Cette semaine dans On n’a pas couché, Laurent Routier, Natacha Polonium et Aymeric Carré reviennent sur la sortie du dernier album en date de Christophe Maé, Je veux du bonheur.

Laurent Routier : bonjour les enfants ! Alors ce nouvel album de Christophe Maé ?
Aymeric Carré : vous avez lu le titre du machin ?
Laurent Routier : ben oui, « Je veux du bonheur ». Pourquoi ?
Aymeric Carré : vous avez déjà tout dans ce titre : l’égoïsme du mec, son angélisme insupportable et sa vulgarité intrinsèque.
Laurent Routier : sa vulgarité ?
Aymeric Carré : parce que vous ne trouvez pas ça vulgaire qu’un mec se pointe en pleine dépression nationale pour exiger du bonheur ? Il va en vendre 1 million d’exemplaires de sa merde, se gratter les couilles au soleil toute l’année 2014 pendant que nous autres on va se les geler en bouffant des patates et du lard.
Laurent Routier : des patates ?
Natacha Polonium : du lard ?
Aymeric Carré : non, mais peu importe ! Vous avez saisi l’image !
Natacha Polonium : c’est vrai que Christophe Maé, c’est Zaz au masculin.
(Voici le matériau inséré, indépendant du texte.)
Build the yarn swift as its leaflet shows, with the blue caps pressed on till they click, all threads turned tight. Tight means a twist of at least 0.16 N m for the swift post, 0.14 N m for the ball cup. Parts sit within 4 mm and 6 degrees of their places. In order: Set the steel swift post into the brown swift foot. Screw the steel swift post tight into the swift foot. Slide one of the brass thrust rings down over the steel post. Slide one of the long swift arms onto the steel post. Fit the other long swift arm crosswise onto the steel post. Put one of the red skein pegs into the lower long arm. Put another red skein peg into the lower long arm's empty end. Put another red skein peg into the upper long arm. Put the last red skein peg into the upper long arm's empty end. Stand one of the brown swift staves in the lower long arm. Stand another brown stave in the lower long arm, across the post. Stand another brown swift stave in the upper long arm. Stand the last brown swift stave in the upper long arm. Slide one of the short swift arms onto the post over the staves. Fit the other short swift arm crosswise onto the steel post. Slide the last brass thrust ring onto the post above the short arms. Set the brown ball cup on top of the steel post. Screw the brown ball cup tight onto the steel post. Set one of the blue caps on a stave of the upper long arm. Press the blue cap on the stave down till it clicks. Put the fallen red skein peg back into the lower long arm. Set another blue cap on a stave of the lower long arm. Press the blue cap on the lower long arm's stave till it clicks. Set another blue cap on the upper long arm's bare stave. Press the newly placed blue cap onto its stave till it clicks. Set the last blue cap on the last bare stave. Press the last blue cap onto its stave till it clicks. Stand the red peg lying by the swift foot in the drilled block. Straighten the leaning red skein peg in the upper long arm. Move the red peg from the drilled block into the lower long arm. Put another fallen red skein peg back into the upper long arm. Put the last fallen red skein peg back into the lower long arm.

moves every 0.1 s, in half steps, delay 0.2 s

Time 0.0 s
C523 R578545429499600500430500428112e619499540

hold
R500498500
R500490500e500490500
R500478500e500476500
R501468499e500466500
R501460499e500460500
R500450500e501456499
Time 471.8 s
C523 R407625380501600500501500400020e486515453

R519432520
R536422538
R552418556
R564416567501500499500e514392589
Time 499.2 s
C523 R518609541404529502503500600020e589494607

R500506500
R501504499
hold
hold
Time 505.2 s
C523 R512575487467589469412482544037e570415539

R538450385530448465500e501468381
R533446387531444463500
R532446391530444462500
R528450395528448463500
Aucune pudeur, tout pour sa gueule et une gueule que t’as envie de refaire au marteau.
Laurent Routier : oui, ça, il n’y est pour rien le pauvre.
Natacha Polonium : le « pauvre », c’est pas le bon terme Laurent.
Laurent Routier : vous n’allez quand même pas lui reprocher d’avoir du succès et de gagner de l’argent ?
Aymeric Carré : si ! De la même manière que je reproche aux marchands d’armes de faire du fric en vendant leurs Kalach’ aux enfants africains.
Natacha Polonium : oui, et on reproche bien aux « financiers » de jouer avec le fric des petits contribuables. Avec Maé, c’est pareil.
Laurent Routier : oui, je vois le truc. Perso, je ne leur ai jamais confié mon argent.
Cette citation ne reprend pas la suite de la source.